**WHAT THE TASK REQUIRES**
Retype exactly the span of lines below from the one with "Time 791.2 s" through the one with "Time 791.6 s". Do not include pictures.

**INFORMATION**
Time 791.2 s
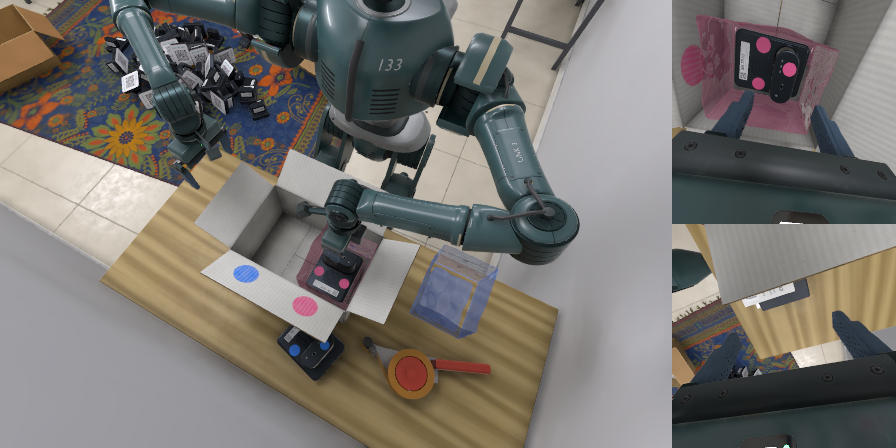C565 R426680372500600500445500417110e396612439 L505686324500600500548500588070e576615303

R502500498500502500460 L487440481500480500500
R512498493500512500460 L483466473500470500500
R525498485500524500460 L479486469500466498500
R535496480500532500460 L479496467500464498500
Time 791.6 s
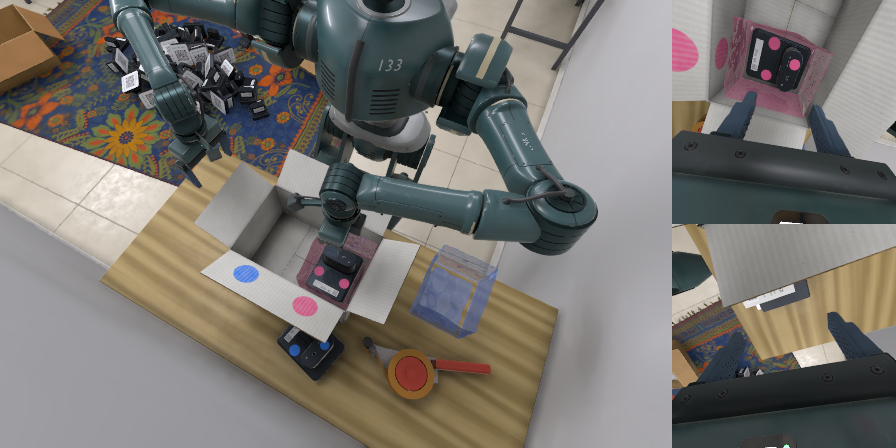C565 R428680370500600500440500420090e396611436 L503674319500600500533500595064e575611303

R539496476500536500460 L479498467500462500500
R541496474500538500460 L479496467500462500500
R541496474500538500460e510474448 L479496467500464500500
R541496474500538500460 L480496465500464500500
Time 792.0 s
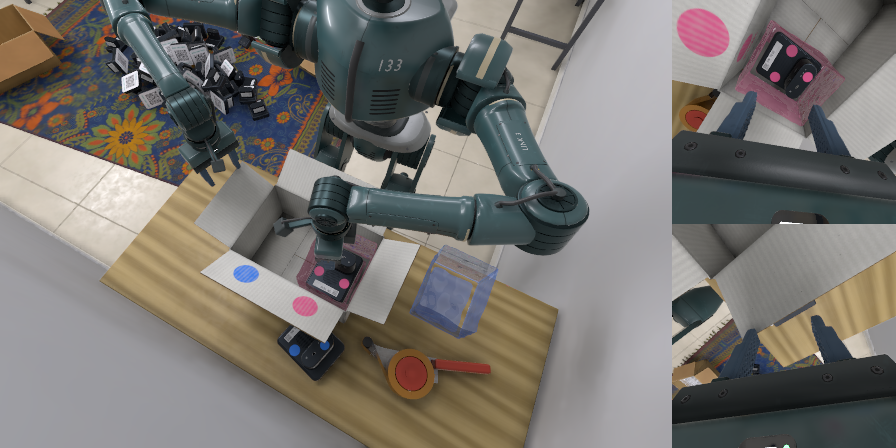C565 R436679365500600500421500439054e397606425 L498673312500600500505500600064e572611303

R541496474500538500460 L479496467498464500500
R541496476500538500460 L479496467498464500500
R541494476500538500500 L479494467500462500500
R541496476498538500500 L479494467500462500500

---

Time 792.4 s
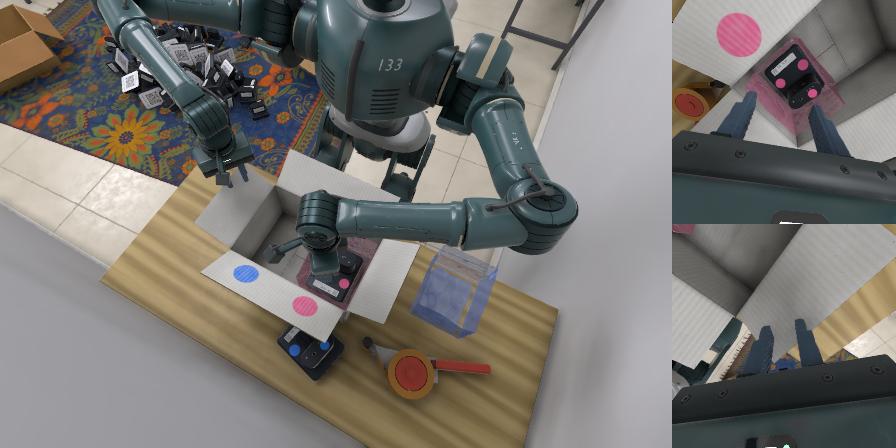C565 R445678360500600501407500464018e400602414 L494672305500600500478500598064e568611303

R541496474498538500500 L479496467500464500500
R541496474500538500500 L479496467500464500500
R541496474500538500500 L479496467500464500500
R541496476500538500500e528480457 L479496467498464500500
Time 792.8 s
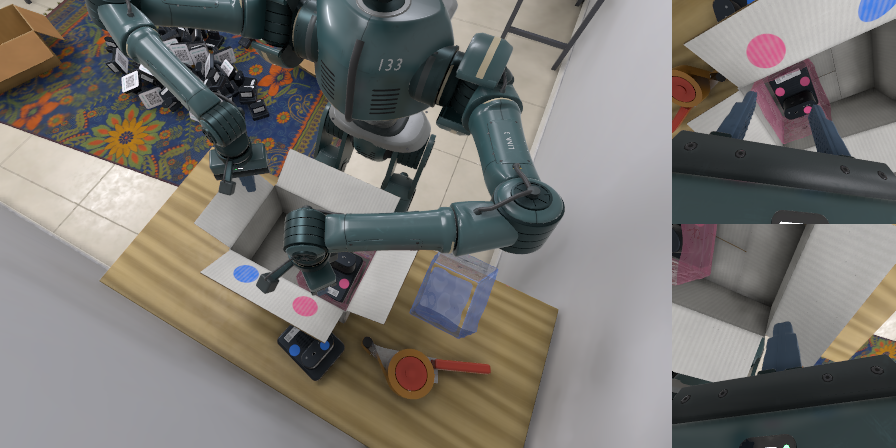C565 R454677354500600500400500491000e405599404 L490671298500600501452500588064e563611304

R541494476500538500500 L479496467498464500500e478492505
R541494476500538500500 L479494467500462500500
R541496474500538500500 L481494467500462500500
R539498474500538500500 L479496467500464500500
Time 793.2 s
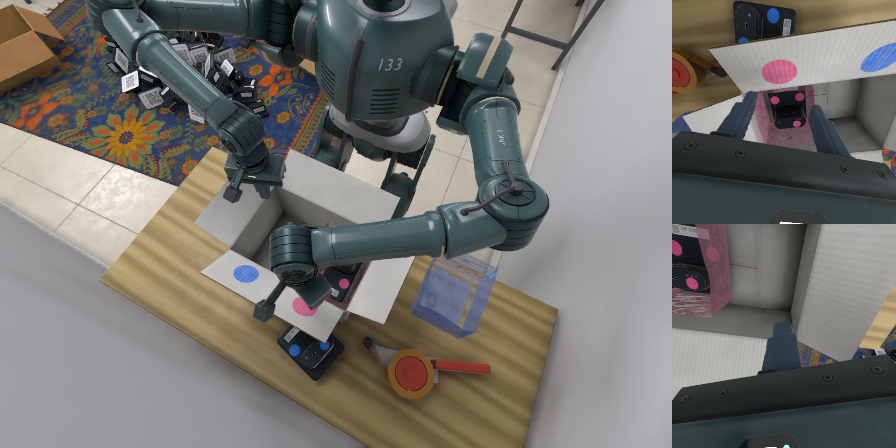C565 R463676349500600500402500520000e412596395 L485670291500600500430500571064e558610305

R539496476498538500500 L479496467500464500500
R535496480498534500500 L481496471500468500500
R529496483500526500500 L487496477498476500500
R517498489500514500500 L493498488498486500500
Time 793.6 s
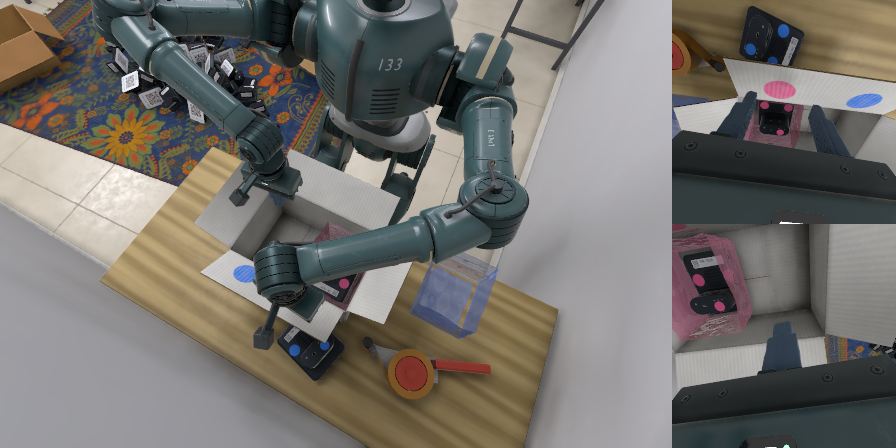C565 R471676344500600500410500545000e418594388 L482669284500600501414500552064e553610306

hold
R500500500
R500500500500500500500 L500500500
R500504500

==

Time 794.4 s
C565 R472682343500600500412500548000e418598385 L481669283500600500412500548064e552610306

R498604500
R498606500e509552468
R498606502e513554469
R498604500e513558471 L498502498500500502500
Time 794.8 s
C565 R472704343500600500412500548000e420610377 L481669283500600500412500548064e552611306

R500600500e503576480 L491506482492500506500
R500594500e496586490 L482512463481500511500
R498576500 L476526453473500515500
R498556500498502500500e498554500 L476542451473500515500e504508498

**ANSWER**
Time 791.2 s
C565 R426680372500600500445500417110e396612439 L505686324500600500548500588070e576615303

R502500498500502500460 L487440481500480500500
R512498493500512500460 L483466473500470500500
R525498485500524500460 L479486469500466498500
R535496480500532500460 L479496467500464498500
Time 791.6 s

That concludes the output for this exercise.